Java, Java Everywhere? In his Ahead of the Curve column in the June 23 issue of Infoworld, Tom Yeager asks, "Without .Net, what can Microsoft use to present its software as a unified, integrated offering?" He suggests that Sun's Java has "won" the battle for the mobile and wireless platform. While Sun may indeed have won this battle, Tom misses the big picture: that Sun has lost the war.
On December 23, 2002, a US federal judge ordered Microsoft to include Sun's Java runtime environment with the Windows family of operating systems. Two years earlier, Microsoft settled a lawsuit brought by Sun Microsystems, and agreed to pay Sun $20 million. Sun may have won these battles in the courts, but the victories were largely symbolic because Microsoft managed to find an end-run solution around the attempt to make Java ubiquitous. Microsoft has bigger plans, and they’re based on web services. Here's just one example:
Microsoft controls the desktops of the world, but it has far less clout in the market for small mobile devices such as PDAs and cell phones. However, rather than roll over and play dead—giving up the mobile market altogether—Microsoft has another opportunity to take the lion's share of mobile-device revenues.
As cell phones and PDAs become commodities, the value of device-resident software (such as operating systems, games, and other programs that run within the devices) will approach zero. Few people will pay more for a Java-based phone than for one that isn't. But the market for extra-cost and remotely hosted services for those devices will continue to increase. These services include mobile e-commerce (m-commerce), instant messaging (IM), location-based services (LBS) such as advertising-driven restaurant finders, and many others.
Java was supposed to be the "write once, run anywhere" technology. Its model is based on portable source and executable intermediate code. Web services, on the other hand, are the "write once, access from anywhere" solution. No porting is required. Services can be utilized from anywhere. There's little inherent value in a programming language, but there's tremendous value in a universally accessible service.
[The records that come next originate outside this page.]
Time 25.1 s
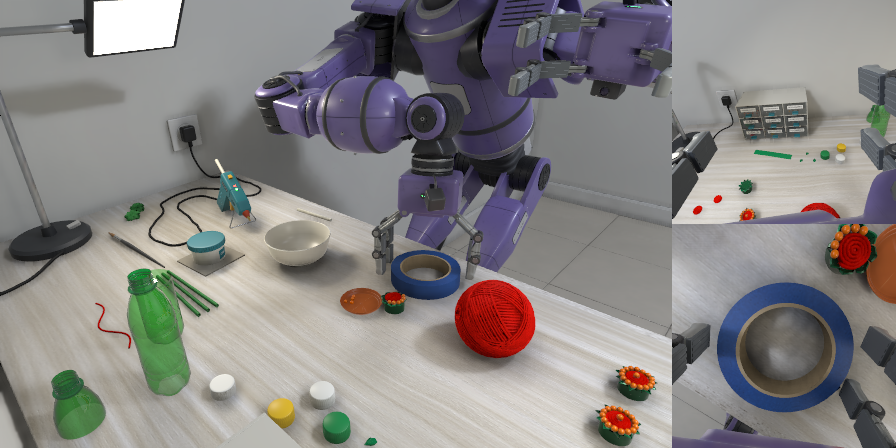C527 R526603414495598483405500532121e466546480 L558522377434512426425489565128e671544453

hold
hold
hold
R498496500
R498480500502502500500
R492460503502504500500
To win the lucrative remotely hosted service business, Microsoft (or anyone else) needed to find a way that its services could work with all mobile devices, not just those based on Java or some other platform. The key was to convince all handheld device manufacturers to use one technology. It could have been Java, in which case Sun would have been able to control the technology used to link the mobile devices to remote services. But that didn't happen. Java may be on a healthy majority of the mobile platforms, but it still isn't ubiquitous.
The only way to convince all vendors to adopt a single interface technology was to truly give it away—not under some strict licensing program as Sun did with Java, but free and unencumbered. Web services is such a technology, and by convincing virtually every vendor to support it, Microsoft guaranteed it will be able to deploy services that can be reached by every device, even those based on Java. It's a brilliant strategy, and one that allowed Microsoft (and others) to leapfrog over Java. The competition is no longer about the language or even the platform. Instead, thanks to web services, vendors' offerings can interoperate at a higher level—above the operating system or programming language.
The agreement by competing vendors to work together to develop full web-services interoperability is a vector that's critical for the emergence and success of web services.
[The above is an excerpt from Loosely Coupled: The Missing Pieces of Web Services.]
Just as I was posting this, CNET's News.com reported, "A federal appeals court dealt a legal setback to Sun Microsystems on Thursday, tossing out most of a preliminary injunction requiring Microsoft to carry its rival's version of an interpreter for the Java programming language."
Web services--along with SOAP and XML--will be ubiquitous. Java won't be. As much as I like Java (it's been my platform of choice since I first specified it for a major endeavor in 1996), it's just one of many programming languages and runtime environments that compete for the low-value part of the bigger picture.